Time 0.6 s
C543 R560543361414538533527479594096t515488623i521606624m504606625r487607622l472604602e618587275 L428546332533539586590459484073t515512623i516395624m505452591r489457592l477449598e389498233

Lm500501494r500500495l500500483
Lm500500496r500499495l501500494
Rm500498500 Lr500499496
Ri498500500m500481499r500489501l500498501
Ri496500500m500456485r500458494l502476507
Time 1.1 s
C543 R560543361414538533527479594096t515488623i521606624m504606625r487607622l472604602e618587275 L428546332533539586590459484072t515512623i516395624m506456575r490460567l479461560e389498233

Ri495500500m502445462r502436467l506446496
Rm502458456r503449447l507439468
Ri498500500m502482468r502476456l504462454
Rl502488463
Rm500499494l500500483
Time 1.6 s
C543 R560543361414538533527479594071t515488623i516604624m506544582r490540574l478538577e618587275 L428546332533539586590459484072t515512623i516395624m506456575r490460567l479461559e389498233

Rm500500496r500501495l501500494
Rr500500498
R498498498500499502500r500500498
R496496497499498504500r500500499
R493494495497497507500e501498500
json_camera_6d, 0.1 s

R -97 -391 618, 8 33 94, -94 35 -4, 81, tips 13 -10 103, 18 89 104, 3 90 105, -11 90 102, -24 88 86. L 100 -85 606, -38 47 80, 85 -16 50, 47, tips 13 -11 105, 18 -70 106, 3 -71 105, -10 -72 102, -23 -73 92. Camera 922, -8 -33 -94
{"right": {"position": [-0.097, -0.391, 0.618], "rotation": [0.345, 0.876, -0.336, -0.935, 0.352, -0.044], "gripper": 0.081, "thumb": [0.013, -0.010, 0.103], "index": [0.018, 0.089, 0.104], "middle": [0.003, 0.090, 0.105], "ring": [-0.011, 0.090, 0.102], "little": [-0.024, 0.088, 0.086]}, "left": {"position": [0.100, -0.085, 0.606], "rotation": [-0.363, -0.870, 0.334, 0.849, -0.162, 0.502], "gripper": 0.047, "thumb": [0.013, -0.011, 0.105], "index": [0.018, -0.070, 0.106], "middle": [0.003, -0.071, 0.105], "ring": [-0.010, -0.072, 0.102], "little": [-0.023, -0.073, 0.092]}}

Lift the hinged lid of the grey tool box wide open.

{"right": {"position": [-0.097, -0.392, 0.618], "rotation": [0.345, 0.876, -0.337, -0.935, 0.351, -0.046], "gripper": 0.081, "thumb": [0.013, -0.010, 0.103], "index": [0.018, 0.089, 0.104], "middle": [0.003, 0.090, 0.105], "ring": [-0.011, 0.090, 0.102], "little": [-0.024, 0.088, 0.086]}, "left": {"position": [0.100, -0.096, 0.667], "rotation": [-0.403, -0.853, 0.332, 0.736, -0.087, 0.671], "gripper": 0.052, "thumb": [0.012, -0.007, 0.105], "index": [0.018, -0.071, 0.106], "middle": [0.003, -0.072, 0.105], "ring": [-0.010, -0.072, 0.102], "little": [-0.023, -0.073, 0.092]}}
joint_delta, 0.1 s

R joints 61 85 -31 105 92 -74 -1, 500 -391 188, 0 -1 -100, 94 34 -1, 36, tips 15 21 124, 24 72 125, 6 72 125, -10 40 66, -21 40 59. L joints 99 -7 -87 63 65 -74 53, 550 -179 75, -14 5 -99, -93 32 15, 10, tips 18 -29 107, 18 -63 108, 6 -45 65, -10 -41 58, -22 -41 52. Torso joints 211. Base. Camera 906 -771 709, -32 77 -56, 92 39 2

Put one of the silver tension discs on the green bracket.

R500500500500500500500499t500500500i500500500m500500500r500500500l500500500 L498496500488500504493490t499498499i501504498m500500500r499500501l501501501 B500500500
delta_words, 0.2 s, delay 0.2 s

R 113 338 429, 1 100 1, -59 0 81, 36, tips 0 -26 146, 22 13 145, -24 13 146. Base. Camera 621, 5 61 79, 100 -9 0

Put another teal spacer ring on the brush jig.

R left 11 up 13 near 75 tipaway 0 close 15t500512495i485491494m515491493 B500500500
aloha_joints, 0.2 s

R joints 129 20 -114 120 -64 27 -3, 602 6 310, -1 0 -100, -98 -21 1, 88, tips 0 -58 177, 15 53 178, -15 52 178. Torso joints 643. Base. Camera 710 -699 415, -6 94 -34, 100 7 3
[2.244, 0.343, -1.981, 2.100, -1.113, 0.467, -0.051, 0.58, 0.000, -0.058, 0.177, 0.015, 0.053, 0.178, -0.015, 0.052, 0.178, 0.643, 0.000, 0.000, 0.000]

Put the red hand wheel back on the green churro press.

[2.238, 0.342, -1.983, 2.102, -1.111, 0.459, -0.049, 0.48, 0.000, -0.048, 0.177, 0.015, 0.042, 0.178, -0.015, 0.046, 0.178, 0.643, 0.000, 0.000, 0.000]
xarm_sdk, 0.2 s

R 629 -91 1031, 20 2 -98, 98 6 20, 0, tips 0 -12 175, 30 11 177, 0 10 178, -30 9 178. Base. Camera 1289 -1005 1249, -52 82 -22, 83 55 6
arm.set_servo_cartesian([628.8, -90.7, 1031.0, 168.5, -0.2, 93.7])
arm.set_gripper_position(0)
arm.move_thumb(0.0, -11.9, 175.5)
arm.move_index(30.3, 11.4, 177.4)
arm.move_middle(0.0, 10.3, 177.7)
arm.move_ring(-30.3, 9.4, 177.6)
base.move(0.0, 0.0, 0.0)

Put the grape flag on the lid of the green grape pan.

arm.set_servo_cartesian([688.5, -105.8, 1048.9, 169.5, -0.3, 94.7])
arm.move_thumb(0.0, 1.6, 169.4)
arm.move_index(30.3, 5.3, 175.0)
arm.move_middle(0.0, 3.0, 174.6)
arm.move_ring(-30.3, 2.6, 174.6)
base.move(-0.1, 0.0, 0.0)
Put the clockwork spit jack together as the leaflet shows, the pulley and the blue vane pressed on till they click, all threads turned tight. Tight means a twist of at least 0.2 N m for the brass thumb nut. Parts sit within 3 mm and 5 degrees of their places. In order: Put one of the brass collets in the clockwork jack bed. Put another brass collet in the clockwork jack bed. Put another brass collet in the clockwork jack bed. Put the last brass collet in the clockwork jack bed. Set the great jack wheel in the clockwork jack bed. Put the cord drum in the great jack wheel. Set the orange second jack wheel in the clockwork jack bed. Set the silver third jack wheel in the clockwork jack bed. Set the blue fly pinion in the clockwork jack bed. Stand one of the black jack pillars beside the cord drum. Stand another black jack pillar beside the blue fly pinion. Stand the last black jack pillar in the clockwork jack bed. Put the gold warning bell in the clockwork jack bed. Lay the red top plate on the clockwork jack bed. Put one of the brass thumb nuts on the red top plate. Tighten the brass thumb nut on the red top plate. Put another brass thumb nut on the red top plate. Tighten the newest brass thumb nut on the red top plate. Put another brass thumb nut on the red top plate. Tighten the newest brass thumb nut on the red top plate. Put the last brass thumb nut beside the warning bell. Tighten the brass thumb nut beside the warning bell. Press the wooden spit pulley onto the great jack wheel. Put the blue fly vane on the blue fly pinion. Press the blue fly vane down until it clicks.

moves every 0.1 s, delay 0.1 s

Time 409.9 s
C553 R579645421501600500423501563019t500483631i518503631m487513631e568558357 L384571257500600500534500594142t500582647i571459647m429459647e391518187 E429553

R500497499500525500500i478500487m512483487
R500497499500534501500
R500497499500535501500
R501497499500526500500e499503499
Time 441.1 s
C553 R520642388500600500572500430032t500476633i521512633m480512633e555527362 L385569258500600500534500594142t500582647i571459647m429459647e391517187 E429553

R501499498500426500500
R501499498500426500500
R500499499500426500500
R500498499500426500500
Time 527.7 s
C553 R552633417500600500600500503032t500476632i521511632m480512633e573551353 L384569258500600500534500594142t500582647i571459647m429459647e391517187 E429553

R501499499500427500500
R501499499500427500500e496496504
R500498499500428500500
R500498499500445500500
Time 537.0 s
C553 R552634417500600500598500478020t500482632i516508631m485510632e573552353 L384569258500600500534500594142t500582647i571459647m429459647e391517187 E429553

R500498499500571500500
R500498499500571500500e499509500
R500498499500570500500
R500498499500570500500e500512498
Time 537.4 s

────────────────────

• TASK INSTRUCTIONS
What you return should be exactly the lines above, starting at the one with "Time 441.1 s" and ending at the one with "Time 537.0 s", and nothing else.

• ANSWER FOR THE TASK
Time 441.1 s
C553 R520642388500600500572500430032t500476633i521512633m480512633e555527362 L385569258500600500534500594142t500582647i571459647m429459647e391517187 E429553

R501499498500426500500
R501499498500426500500
R500499499500426500500
R500498499500426500500
Time 527.7 s
C553 R552633417500600500600500503032t500476632i521511632m480512633e573551353 L384569258500600500534500594142t500582647i571459647m429459647e391517187 E429553

R501499499500427500500
R501499499500427500500e496496504
R500498499500428500500
R500498499500445500500
Time 537.0 s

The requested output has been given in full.